Comment expliquer ces négligences ? Quand le service opérera-t-il de nouveau de manière fiable ? (Applaudissements sur les travées du groupe Les Républicains ; M. Stéphane Demilly applaudit également.)
M. Alain Griset, ministre délégué, chargé des petites et moyennes entreprises . - Le Gouvernement est déterminé à protéger les consommateurs dans leur vie quotidienne, en particulier contre les sollicitations téléphoniques indésirables, un désagrément majeur. Je suis conscient de l'attente des Français à cet égard.
Un nouveau prestataire a été récemment choisi, pour améliorer le service. Depuis le 1er octobre, il propose des fonctionnalités élargies à un coût nettement réduit, notamment pour les petites entreprises.
Les travaux de modernisation ont eu une incidence temporaire sur le service, mais les consommateurs inscrits sur Bloctel sont toujours restés couverts. Tout est revenu à la normale depuis bientôt trois semaines. (M. François Bonhomme le conteste.) Depuis deux jours, il est à nouveau possible de protéger de nouveaux numéros.
La DGCCRF informe en toute transparence les associations de consommateurs et les entreprises du secteur de l'avancée des travaux. Elle est pleinement mobilisée pour faire cesser les démarchages abusifs.
M. François Bonhomme. - La fiche du ministre date de 2017 !
M. Hugues Saury. - Après la distribution des tracs électoraux, Bloctel : deux appels d'offres lancés par le Gouvernement dont nos concitoyens ont eu à pâtir. Cela révèle un défaut de pilotage politique autant que des lourdeurs administratives. (Applaudissements sur les travées du groupe Les Républicains)
Respect des normes par les plateformes de vente en ligne
M. François Bonneau . - (Applaudissements sur les travées du groupe UC) Le 15 octobre dernier, la DGCCRF a publié un rapport accablant sur la conformité aux normes françaises et européennes des produits vendus sur les principales plateformes en ligne : 60 % des produits testés présentent une anomalie et 32 % sont même dangereux - treize adaptateurs électriques sur quinze font courir un risque de choc électrique...
La DGCCRF a fait retirer ces produits de la vente, mais c'est une goutte d'eau dans un océan d'impunité... Serions-nous impuissants à protéger nos concitoyens ?

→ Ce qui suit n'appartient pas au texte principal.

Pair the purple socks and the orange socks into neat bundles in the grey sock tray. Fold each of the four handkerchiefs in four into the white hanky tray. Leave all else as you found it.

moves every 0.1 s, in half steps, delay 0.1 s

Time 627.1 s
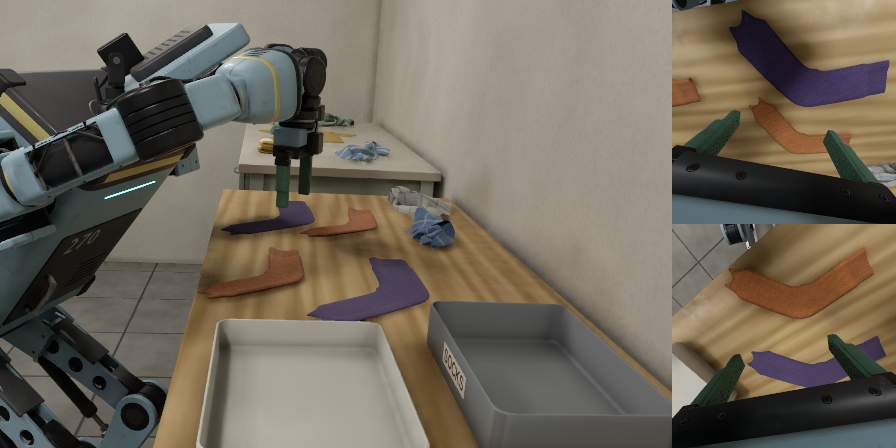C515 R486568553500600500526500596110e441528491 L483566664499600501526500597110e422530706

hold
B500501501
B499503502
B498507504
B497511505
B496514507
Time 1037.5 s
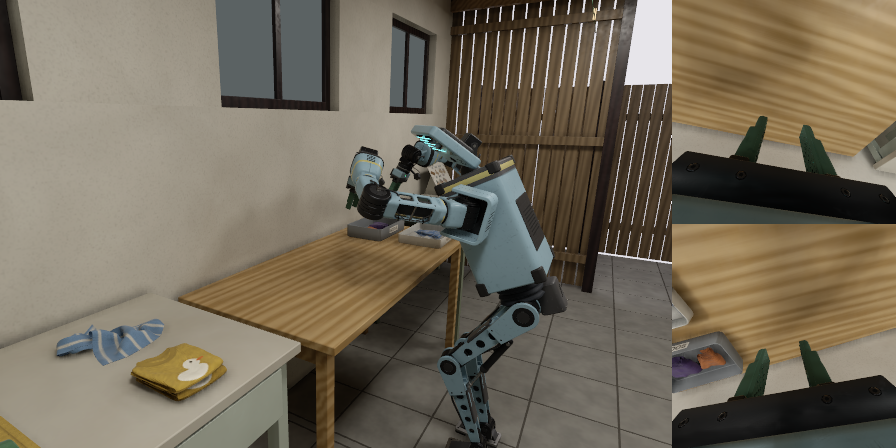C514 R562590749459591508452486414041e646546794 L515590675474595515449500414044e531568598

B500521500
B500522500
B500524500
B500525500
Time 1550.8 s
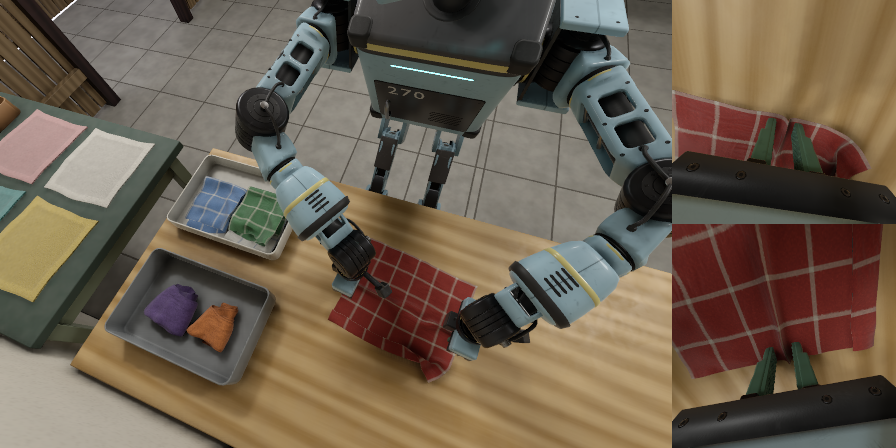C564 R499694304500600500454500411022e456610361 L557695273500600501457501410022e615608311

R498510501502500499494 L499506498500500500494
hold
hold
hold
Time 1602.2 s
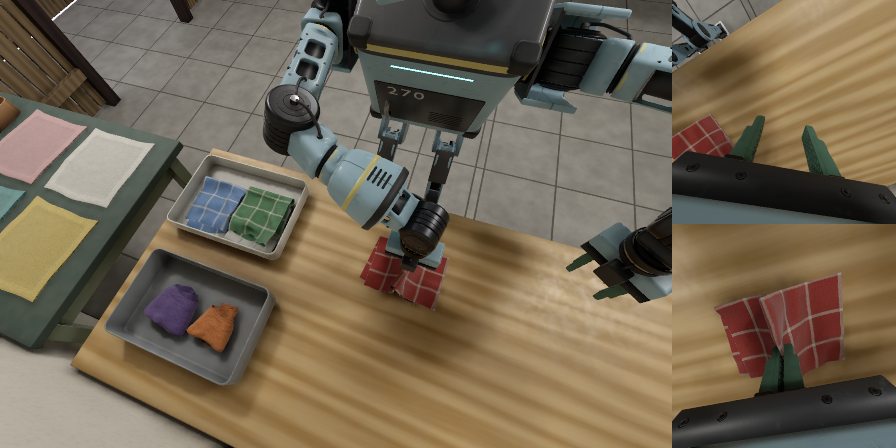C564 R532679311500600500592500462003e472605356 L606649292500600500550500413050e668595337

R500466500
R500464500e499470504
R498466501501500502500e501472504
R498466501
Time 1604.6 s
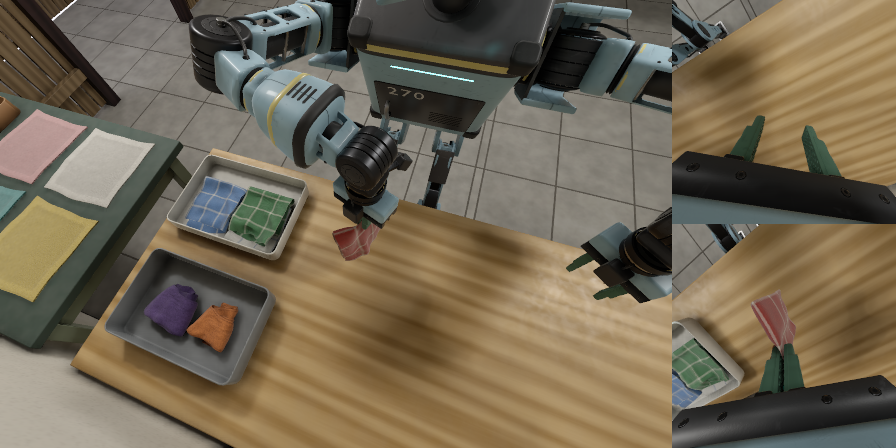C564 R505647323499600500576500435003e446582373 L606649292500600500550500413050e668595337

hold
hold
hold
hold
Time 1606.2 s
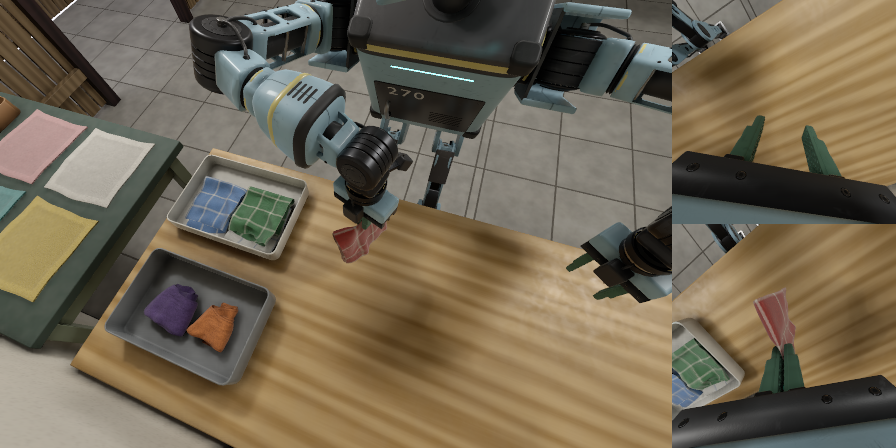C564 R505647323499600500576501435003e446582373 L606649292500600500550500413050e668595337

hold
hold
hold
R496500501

Le problème est aussi économique, car la concurrence entre les charlatans online et les commerçants de nos territoires est déloyale ; ces derniers paient loyers, taxes et charges sociales et respectent les normes. Fragilisés par la crise sanitaire, nos commerces ne doivent plus être exposés à une concurrence qui menace la sécurité des consommateurs en nous inondant de produits dangereux !
Quelles mesures concrètes le Gouvernement compte-t-il prendre pour que les produits vendus en ligne soient soumis aux mêmes normes que ceux vendus dans nos magasins ? Allez-vous imposer des sanctions dissuasives ? (Applaudissements sur les travées du groupe UC et sur plusieurs travées du groupe Les Républicains)
M. Alain Griset, ministre délégué, chargé des petites et moyennes entreprises . - La sécurité des produits est un enjeu majeur de protection des consommateurs.
Visitant récemment, avec Cédric O, des services de la DGCCRF, j'ai découvert un véritable musée des horreurs : bijoux de fantaisie contenant des métaux lourds, chargeurs de téléphone susceptibles de déclencher un incendie, peluches dangereuses pour les enfants.
Les places de marché en ligne sont une formidable opportunité pour nos PME, mais elles facilitent aussi l'accès à notre marché à des vendeurs implantés dans des pays extraeuropéens et pas toujours au fait des normes applicables sur notre territoire.
Le Gouvernement est engagé pour faire évoluer les règles européennes auxquelles ces opérateurs sont soumis. À la faveur de la présidence française de l'Union européenne, nous allons oeuvrer pour que la spécificité des places de marché en ligne soit prise en compte, notamment dans le cadre du Digital Services Act et de la directive sur la sécurité générale des produits.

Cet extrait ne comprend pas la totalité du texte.